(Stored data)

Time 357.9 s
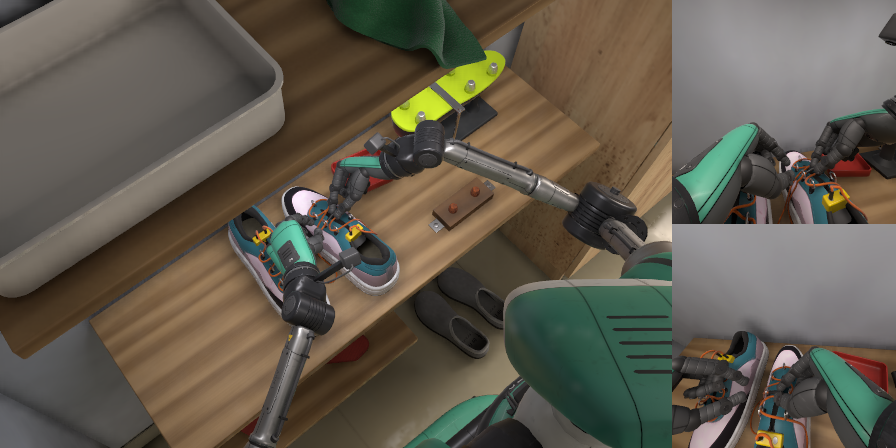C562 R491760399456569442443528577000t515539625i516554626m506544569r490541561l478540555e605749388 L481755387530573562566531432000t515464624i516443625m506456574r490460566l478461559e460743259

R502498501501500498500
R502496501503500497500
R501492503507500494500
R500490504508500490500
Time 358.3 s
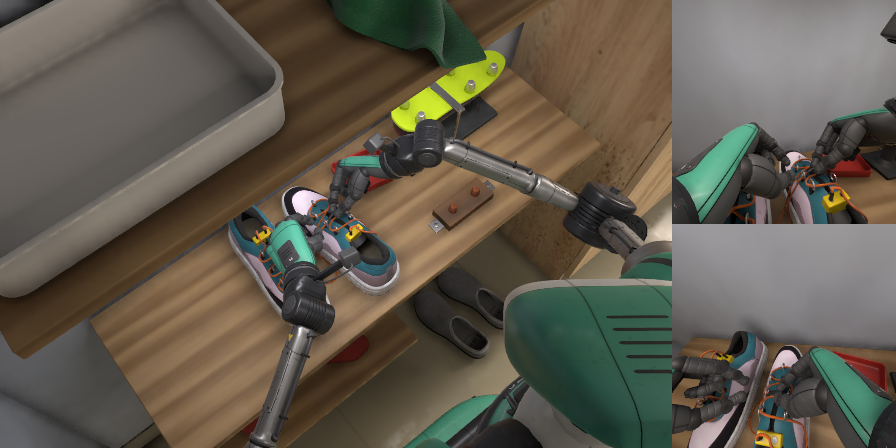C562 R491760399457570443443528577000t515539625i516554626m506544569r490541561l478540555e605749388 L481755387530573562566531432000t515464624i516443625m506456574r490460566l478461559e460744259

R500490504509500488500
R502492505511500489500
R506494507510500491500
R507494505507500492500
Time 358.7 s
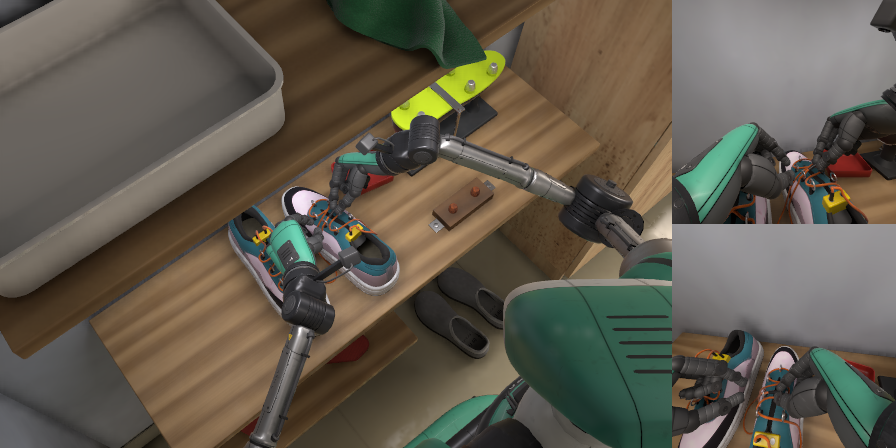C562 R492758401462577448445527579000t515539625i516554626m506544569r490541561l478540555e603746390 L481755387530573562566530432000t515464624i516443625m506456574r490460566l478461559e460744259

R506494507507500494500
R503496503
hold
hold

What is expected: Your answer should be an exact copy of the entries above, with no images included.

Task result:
Time 357.9 s
C562 R491760399456569442443528577000t515539625i516554626m506544569r490541561l478540555e605749388 L481755387530573562566531432000t515464624i516443625m506456574r490460566l478461559e460743259

R502498501501500498500
R502496501503500497500
R501492503507500494500
R500490504508500490500
Time 358.3 s
C562 R491760399457570443443528577000t515539625i516554626m506544569r490541561l478540555e605749388 L481755387530573562566531432000t515464624i516443625m506456574r490460566l478461559e460744259

R500490504509500488500
R502492505511500489500
R506494507510500491500
R507494505507500492500
Time 358.7 s
C562 R492758401462577448445527579000t515539625i516554626m506544569r490541561l478540555e603746390 L481755387530573562566530432000t515464624i516443625m506456574r490460566l478461559e460744259

R506494507507500494500
R503496503
hold
hold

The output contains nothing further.